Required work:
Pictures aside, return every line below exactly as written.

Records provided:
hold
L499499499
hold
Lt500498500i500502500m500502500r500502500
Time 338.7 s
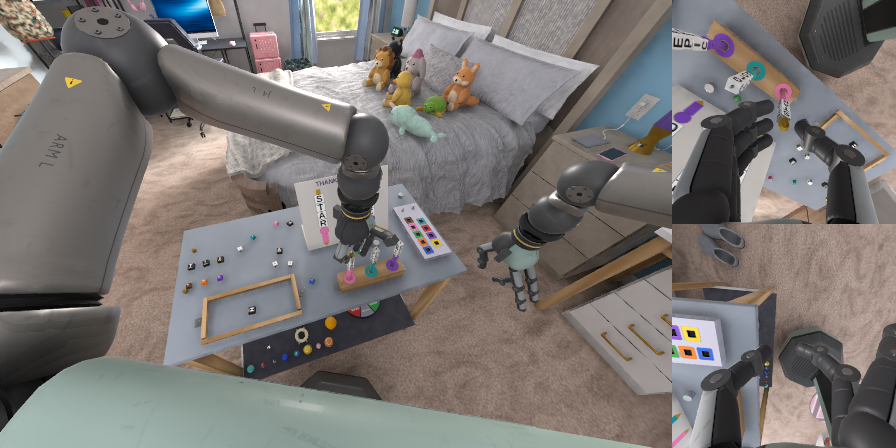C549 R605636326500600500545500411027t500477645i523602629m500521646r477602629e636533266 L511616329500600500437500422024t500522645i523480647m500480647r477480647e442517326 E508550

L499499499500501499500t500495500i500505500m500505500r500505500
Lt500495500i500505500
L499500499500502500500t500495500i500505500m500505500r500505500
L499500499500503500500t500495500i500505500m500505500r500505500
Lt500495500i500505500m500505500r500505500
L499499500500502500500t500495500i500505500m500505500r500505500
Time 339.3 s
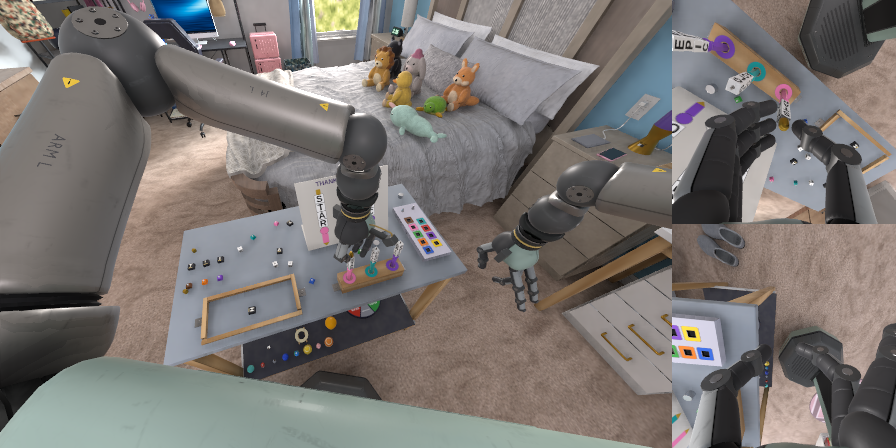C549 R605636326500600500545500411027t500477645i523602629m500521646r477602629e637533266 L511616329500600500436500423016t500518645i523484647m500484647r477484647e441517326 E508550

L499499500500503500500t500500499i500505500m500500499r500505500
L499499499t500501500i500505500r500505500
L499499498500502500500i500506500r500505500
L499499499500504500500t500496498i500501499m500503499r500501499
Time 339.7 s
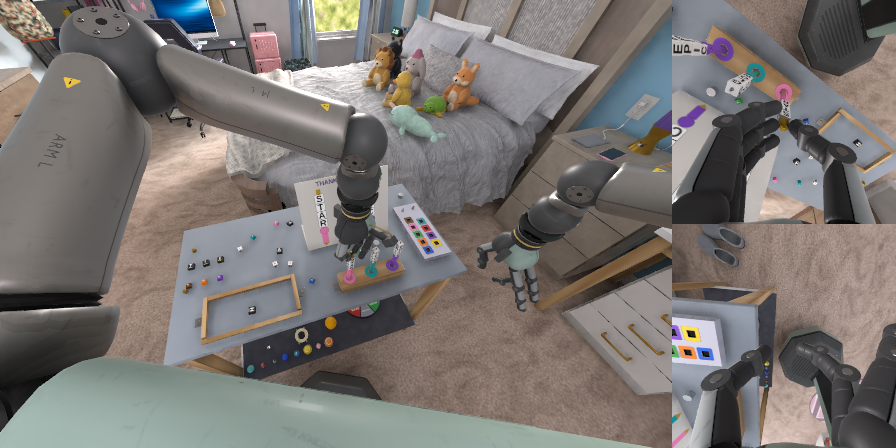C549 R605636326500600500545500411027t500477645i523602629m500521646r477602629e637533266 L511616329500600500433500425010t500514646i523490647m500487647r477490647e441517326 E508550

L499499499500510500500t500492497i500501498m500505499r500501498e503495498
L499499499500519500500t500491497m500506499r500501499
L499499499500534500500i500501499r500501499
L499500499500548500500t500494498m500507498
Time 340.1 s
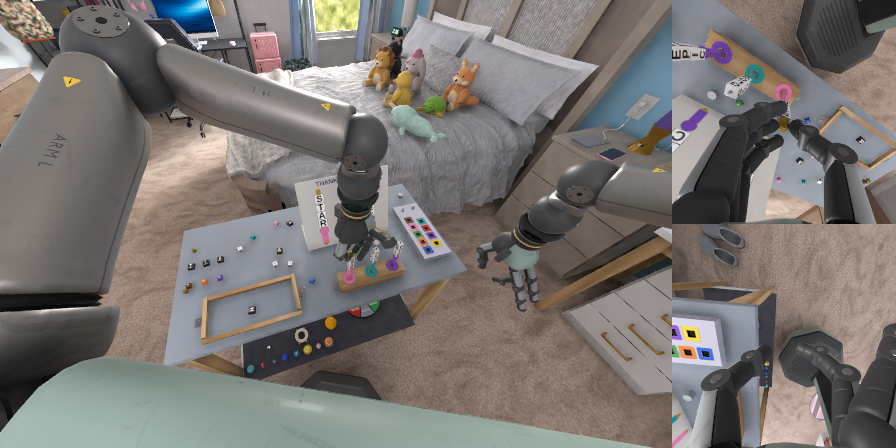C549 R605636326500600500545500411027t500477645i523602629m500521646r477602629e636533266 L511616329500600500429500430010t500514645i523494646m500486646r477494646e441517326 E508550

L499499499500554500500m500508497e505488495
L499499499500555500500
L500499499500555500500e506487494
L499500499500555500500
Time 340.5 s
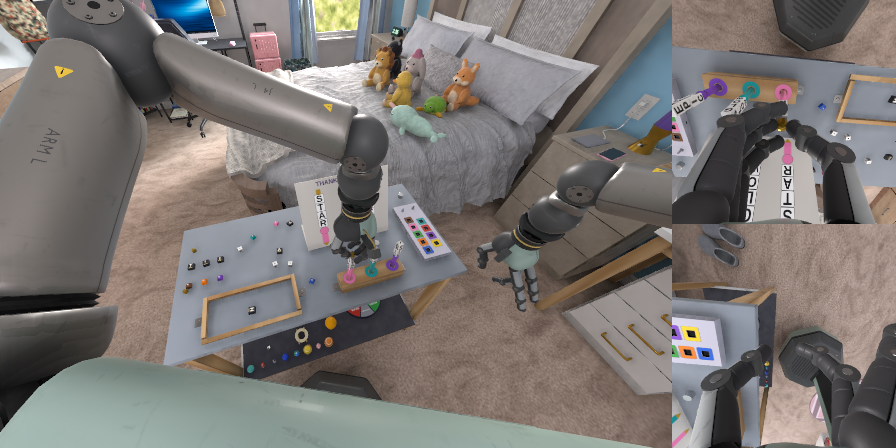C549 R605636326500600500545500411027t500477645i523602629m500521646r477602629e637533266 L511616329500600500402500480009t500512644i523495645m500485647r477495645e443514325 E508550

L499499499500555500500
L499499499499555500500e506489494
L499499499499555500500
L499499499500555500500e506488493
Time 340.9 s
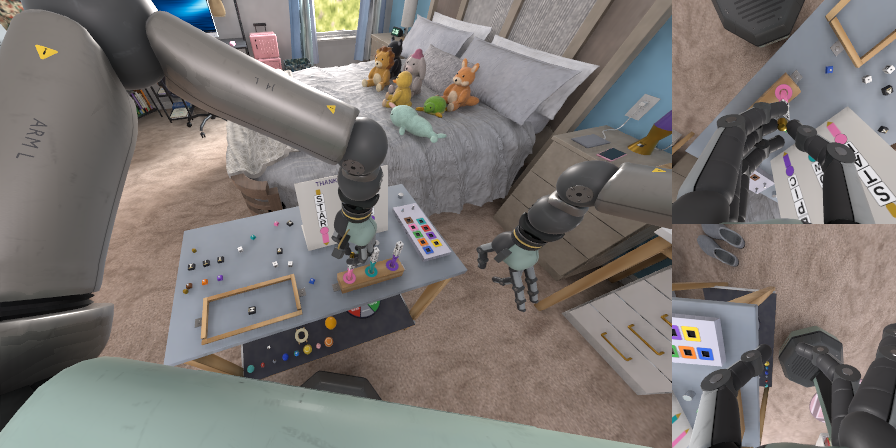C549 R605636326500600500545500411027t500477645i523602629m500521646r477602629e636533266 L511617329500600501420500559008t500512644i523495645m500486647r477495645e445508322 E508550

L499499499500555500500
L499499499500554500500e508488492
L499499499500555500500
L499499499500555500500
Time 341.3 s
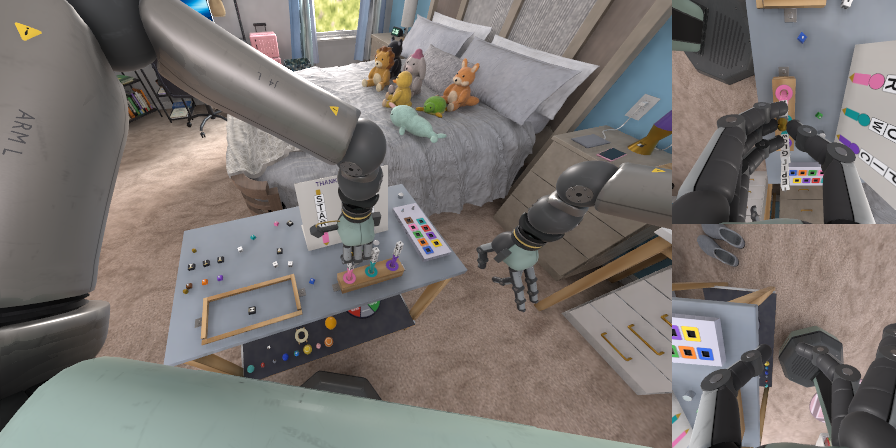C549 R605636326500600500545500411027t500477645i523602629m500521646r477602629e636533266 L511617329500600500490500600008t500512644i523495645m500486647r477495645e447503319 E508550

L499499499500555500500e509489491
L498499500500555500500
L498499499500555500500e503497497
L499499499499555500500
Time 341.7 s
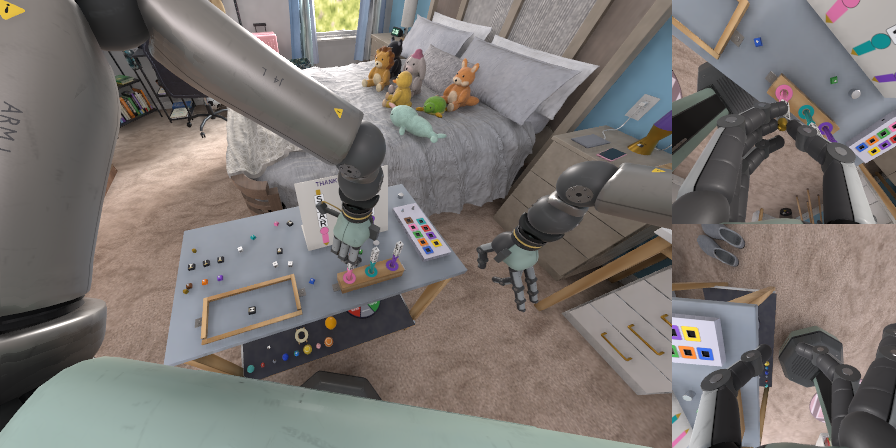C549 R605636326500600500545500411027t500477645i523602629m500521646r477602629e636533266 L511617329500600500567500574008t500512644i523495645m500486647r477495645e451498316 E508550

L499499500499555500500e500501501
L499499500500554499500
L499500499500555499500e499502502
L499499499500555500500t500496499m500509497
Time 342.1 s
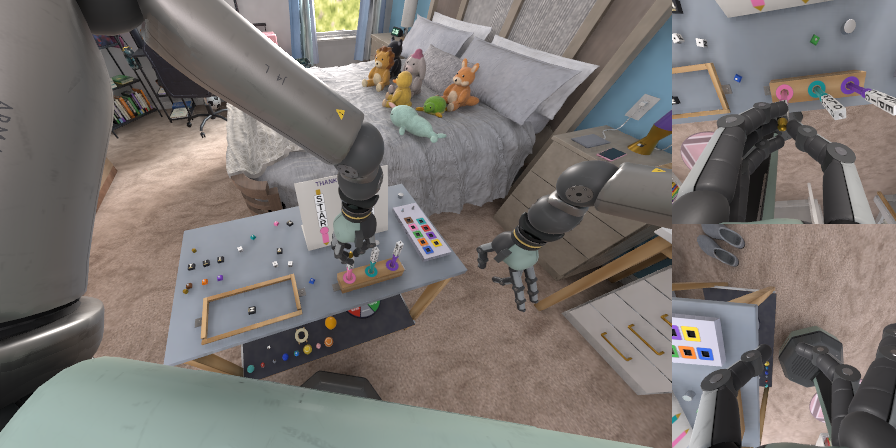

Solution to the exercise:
hold
L499499499
hold
Lt500498500i500502500m500502500r500502500
Time 338.7 s
C549 R605636326500600500545500411027t500477645i523602629m500521646r477602629e636533266 L511616329500600500437500422024t500522645i523480647m500480647r477480647e442517326 E508550

L499499499500501499500t500495500i500505500m500505500r500505500
Lt500495500i500505500
L499500499500502500500t500495500i500505500m500505500r500505500
L499500499500503500500t500495500i500505500m500505500r500505500
Lt500495500i500505500m500505500r500505500
L499499500500502500500t500495500i500505500m500505500r500505500
Time 339.3 s
C549 R605636326500600500545500411027t500477645i523602629m500521646r477602629e637533266 L511616329500600500436500423016t500518645i523484647m500484647r477484647e441517326 E508550

L499499500500503500500t500500499i500505500m500500499r500505500
L499499499t500501500i500505500r500505500
L499499498500502500500i500506500r500505500
L499499499500504500500t500496498i500501499m500503499r500501499
Time 339.7 s
C549 R605636326500600500545500411027t500477645i523602629m500521646r477602629e637533266 L511616329500600500433500425010t500514646i523490647m500487647r477490647e441517326 E508550

L499499499500510500500t500492497i500501498m500505499r500501498e503495498
L499499499500519500500t500491497m500506499r500501499
L499499499500534500500i500501499r500501499
L499500499500548500500t500494498m500507498
Time 340.1 s
C549 R605636326500600500545500411027t500477645i523602629m500521646r477602629e636533266 L511616329500600500429500430010t500514645i523494646m500486646r477494646e441517326 E508550

L499499499500554500500m500508497e505488495
L499499499500555500500
L500499499500555500500e506487494
L499500499500555500500
Time 340.5 s
C549 R605636326500600500545500411027t500477645i523602629m500521646r477602629e637533266 L511616329500600500402500480009t500512644i523495645m500485647r477495645e443514325 E508550

L499499499500555500500
L499499499499555500500e506489494
L499499499499555500500
L499499499500555500500e506488493
Time 340.9 s
C549 R605636326500600500545500411027t500477645i523602629m500521646r477602629e636533266 L511617329500600501420500559008t500512644i523495645m500486647r477495645e445508322 E508550

L499499499500555500500
L499499499500554500500e508488492
L499499499500555500500
L499499499500555500500
Time 341.3 s
C549 R605636326500600500545500411027t500477645i523602629m500521646r477602629e636533266 L511617329500600500490500600008t500512644i523495645m500486647r477495645e447503319 E508550

L499499499500555500500e509489491
L498499500500555500500
L498499499500555500500e503497497
L499499499499555500500
Time 341.7 s
C549 R605636326500600500545500411027t500477645i523602629m500521646r477602629e636533266 L511617329500600500567500574008t500512644i523495645m500486647r477495645e451498316 E508550

L499499500499555500500e500501501
L499499500500554499500
L499500499500555499500e499502502
L499499499500555500500t500496499m500509497
Time 342.1 s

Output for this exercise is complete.